Electrochemical hydrodesulfurization technology is a promising approach to remove sulfur compounds from fossil fuels, having the advantages of moderate operating condition, low energy consumption, and high automation. This method is still in the research and development stage, and the desulfurization efficiency needs to be improved. Here, we report an attempt to improve the desulfurization efficiency by increasing the active sites of catalysts. The amorphous MoS_x are chosen as the catalysts and synthesized by the electrodeposition method at diffusion-limited conditions, which is regulated by either increasing the deposition potential or by adding glycerol into the electrolyte. With the decrease of chemical diffusion, the morphology of MoS_x catalysts changes from continuous lamellae to dispersed nanoparticles on the surface of carbon cloth. Owing to the extensive exposure of the bridging sulfur groups S₂^2– and undercoordinated Mo(V) regions, the MoS_x particles exhibit a more than two times increase of the desulfurization efficiency, reaching 22.5% in the electrochemical hydrodesulfurization. This study shows that structure optimization of catalysts by diffusion control is a facile and general strategy to improve reaction efficiency, which may be applied to various catalysts.

中文翻译：

---

通过扩散限制控制 MoSx 催化剂的尺寸用于电催化加氢脱硫

电化学加氢脱硫技术是一种很有前景的脱除化石燃料中含硫化合物的方法，具有操作条件温和、能耗低、自动化程度高等优点。
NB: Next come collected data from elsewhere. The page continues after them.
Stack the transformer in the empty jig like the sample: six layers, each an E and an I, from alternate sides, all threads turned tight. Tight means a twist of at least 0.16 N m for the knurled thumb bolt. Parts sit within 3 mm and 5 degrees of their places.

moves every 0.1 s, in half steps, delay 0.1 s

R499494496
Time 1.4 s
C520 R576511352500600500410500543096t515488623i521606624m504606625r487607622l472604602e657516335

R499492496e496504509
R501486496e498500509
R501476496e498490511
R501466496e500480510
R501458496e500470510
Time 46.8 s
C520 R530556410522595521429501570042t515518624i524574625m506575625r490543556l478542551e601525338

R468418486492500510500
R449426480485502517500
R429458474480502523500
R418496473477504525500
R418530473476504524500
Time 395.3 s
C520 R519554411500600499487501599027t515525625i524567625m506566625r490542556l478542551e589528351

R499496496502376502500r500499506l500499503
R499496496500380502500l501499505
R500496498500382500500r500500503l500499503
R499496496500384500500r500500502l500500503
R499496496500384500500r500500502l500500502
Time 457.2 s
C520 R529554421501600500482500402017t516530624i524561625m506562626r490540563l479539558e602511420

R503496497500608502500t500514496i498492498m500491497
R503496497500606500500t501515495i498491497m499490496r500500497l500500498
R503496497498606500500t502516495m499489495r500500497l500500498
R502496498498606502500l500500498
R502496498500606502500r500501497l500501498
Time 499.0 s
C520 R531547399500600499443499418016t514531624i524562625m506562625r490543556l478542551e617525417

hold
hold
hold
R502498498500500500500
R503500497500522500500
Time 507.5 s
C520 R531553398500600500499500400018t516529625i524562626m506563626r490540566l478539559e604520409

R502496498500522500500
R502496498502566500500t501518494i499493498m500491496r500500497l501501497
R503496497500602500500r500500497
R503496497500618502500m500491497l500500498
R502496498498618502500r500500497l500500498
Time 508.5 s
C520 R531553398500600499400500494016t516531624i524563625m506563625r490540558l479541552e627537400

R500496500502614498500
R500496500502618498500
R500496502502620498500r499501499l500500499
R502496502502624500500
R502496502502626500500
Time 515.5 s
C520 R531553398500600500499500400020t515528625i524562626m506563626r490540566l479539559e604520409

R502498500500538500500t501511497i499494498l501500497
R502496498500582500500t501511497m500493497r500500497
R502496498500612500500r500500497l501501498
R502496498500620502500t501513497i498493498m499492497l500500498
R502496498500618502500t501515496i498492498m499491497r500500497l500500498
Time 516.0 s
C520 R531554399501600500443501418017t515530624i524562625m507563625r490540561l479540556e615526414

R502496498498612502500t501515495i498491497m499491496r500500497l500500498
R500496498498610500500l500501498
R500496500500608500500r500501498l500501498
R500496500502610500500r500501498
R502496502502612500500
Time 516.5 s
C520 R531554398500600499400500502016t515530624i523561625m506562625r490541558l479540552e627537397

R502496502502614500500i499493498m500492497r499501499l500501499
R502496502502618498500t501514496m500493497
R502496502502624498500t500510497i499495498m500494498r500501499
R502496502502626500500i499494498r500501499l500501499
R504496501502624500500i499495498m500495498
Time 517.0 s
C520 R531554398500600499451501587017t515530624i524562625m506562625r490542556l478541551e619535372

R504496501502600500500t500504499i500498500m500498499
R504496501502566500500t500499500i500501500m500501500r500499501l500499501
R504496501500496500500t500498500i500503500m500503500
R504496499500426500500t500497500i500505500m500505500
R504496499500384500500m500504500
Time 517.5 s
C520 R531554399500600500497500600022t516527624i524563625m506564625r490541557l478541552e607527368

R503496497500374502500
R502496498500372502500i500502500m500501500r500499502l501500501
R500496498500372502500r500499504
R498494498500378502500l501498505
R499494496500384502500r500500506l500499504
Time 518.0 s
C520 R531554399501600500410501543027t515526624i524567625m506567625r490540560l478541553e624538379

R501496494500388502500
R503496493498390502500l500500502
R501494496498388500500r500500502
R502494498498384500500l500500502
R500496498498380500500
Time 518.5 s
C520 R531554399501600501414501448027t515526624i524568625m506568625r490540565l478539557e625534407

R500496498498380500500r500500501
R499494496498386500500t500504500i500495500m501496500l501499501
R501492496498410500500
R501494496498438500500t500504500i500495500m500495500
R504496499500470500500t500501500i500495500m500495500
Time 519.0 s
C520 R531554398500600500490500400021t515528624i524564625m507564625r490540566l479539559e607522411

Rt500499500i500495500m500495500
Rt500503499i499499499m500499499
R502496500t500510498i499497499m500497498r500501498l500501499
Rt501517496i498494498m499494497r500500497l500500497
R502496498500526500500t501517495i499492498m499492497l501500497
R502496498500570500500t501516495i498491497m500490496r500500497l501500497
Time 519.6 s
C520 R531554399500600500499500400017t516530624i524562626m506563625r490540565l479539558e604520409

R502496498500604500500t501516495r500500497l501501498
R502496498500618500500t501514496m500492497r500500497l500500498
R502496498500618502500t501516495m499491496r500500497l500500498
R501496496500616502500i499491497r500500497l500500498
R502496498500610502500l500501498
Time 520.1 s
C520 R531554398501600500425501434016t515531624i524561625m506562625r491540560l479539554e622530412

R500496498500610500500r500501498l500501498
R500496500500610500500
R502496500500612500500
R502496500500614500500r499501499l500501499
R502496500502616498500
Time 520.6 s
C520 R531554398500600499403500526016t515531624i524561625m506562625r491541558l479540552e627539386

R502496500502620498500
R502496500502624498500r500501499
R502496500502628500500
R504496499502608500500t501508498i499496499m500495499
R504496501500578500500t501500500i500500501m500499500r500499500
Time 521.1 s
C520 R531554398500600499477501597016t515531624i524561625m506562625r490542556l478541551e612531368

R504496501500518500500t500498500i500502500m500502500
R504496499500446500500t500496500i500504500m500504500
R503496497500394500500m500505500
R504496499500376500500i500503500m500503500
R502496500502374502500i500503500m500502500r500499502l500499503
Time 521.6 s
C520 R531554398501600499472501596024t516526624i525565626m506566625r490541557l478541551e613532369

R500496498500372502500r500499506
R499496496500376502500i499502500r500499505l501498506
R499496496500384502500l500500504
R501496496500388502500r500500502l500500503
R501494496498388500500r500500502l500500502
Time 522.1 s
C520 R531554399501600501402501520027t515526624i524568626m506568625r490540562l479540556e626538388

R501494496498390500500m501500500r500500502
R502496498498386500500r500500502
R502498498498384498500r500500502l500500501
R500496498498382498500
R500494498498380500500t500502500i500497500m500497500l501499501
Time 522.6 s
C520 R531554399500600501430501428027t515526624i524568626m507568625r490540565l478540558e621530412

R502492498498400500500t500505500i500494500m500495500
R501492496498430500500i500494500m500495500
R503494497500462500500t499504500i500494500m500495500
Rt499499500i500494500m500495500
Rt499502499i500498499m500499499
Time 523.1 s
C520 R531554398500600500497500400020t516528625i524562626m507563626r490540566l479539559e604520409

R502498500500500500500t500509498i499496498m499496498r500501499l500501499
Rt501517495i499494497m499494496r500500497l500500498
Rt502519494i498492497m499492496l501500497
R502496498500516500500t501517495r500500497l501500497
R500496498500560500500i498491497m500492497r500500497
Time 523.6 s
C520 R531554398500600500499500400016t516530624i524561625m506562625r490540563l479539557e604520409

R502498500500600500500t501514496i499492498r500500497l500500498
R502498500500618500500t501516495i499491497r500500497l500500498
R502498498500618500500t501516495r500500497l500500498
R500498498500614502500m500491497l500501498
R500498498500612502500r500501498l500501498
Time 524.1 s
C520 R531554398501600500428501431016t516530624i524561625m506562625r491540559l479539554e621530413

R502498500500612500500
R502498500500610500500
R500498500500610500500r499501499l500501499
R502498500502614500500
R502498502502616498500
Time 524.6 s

该方法仍处于研发阶段，脱硫效率有待提高。在这里，我们报告了通过增加催化剂的活性位点来提高脱硫效率的尝试。选择无定形 MoS _x作为催化剂，在扩散限制条件下通过电沉积法合成，通过增加沉积电位或向电解质中添加甘油来调节。随着化学扩散的减少，MoS _x的形貌催化剂在碳布表面从连续的薄片变为分散的纳米颗粒。由于桥接硫基团 S ₂ ^2-和配位不足的 Mo(V) 区域的广泛暴露，MoS _x颗粒的脱硫效率提高了两倍以上，在电化学加氢脱硫中达到了 22.5%。该研究表明，通过扩散控制优化催化剂的结构是提高反应效率的一种简便而通用的策略，可应用于各种催化剂。